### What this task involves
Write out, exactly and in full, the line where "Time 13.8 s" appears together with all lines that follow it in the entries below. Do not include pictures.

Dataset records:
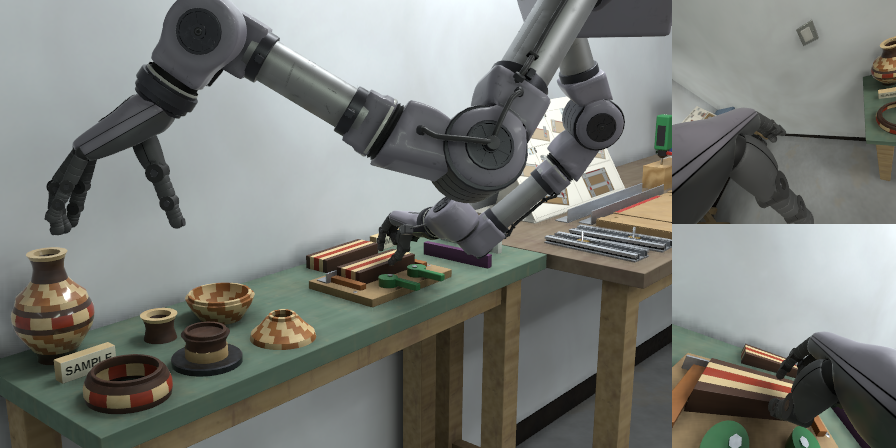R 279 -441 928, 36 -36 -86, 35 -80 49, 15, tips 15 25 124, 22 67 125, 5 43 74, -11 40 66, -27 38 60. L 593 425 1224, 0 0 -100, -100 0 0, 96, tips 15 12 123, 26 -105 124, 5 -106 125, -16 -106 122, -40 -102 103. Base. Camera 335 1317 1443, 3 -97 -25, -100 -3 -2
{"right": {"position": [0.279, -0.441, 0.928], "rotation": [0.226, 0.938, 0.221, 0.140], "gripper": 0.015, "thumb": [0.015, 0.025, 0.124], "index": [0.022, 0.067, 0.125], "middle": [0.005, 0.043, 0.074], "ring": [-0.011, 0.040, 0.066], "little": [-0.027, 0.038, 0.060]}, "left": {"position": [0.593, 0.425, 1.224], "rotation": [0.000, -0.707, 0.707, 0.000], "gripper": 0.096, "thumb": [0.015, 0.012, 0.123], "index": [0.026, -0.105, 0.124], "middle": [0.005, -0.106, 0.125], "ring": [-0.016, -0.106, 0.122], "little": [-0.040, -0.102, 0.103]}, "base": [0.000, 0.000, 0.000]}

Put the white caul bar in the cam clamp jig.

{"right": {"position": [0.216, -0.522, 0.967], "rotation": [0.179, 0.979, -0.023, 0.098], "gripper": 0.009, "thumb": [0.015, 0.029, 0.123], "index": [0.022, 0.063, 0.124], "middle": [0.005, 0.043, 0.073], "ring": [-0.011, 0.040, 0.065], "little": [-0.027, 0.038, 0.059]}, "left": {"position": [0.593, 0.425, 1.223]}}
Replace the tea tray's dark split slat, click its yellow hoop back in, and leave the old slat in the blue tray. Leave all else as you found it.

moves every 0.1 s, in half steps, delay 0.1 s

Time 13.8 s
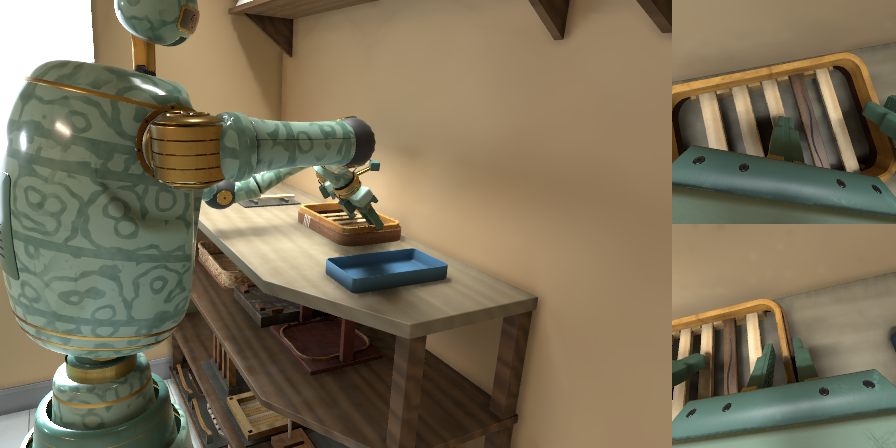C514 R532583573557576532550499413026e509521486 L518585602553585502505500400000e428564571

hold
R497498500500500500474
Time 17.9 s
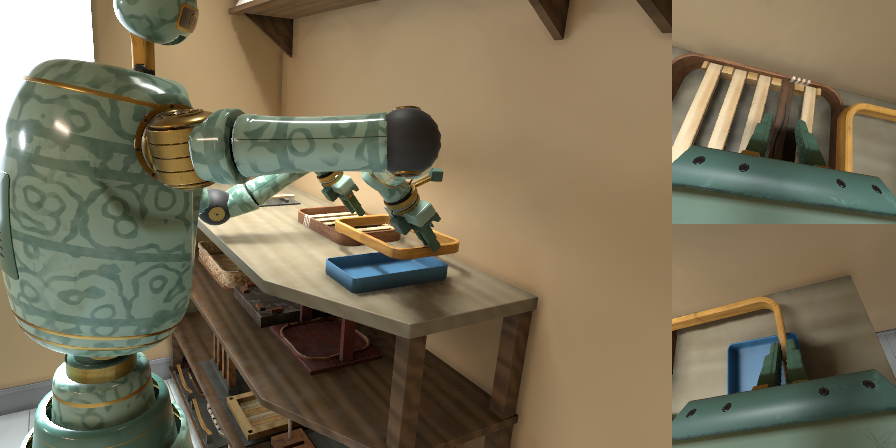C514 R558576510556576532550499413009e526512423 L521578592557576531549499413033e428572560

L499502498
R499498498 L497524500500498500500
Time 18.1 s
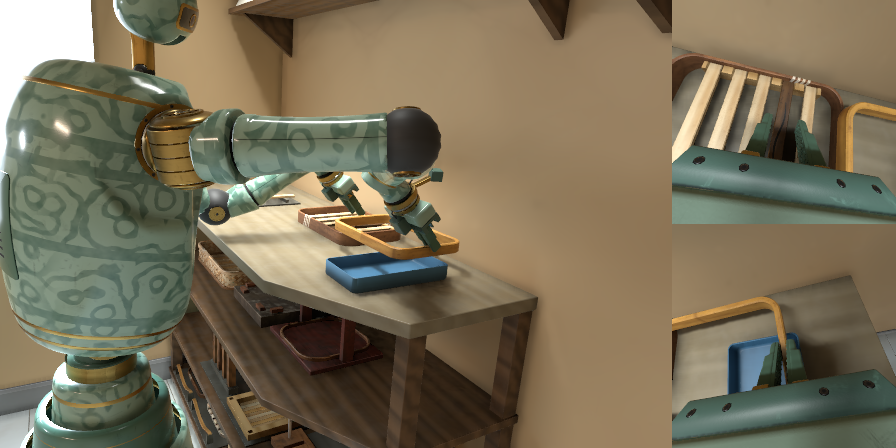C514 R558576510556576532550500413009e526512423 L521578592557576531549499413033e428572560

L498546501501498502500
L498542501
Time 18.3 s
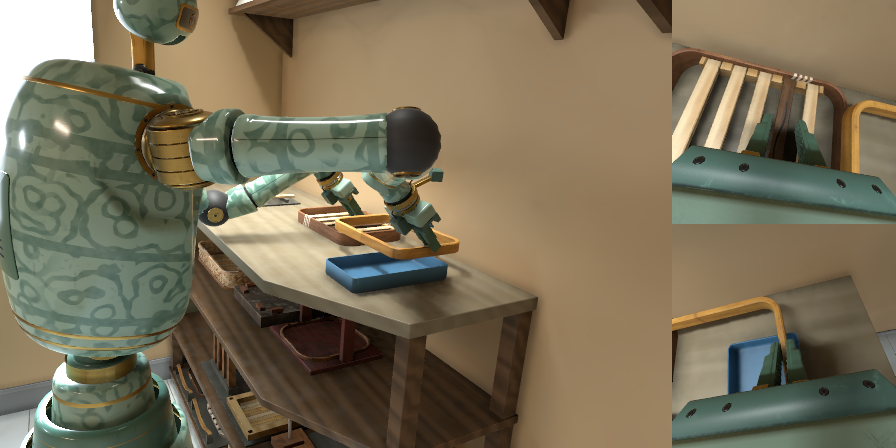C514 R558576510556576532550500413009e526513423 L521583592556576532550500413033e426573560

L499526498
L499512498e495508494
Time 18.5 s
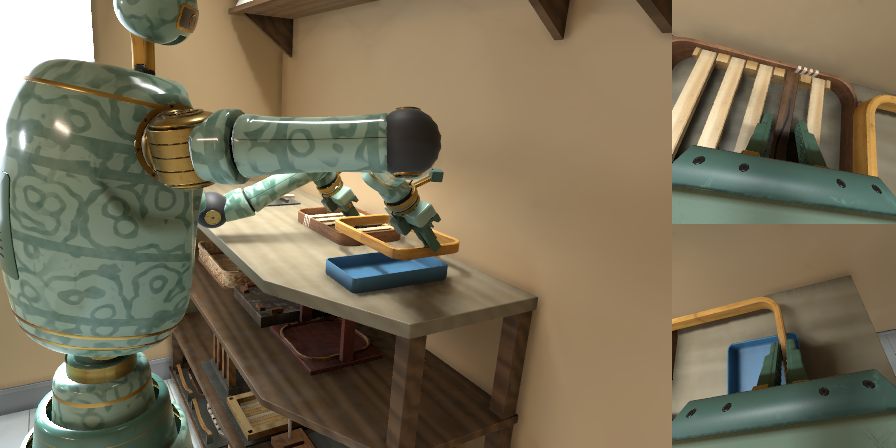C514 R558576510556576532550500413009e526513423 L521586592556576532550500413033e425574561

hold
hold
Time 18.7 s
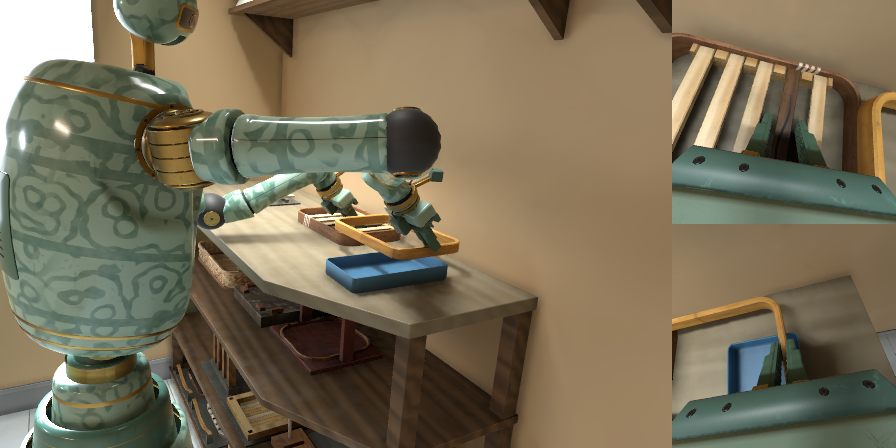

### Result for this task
Time 13.8 s
C514 R532583573557576532550499413026e509521486 L518585602553585502505500400000e428564571

hold
R497498500500500500474
Time 17.9 s
C514 R558576510556576532550499413009e526512423 L521578592557576531549499413033e428572560

L499502498
R499498498 L497524500500498500500
Time 18.1 s
C514 R558576510556576532550500413009e526512423 L521578592557576531549499413033e428572560

L498546501501498502500
L498542501
Time 18.3 s
C514 R558576510556576532550500413009e526513423 L521583592556576532550500413033e426573560

L499526498
L499512498e495508494
Time 18.5 s
C514 R558576510556576532550500413009e526513423 L521586592556576532550500413033e425574561

hold
hold
Time 18.7 s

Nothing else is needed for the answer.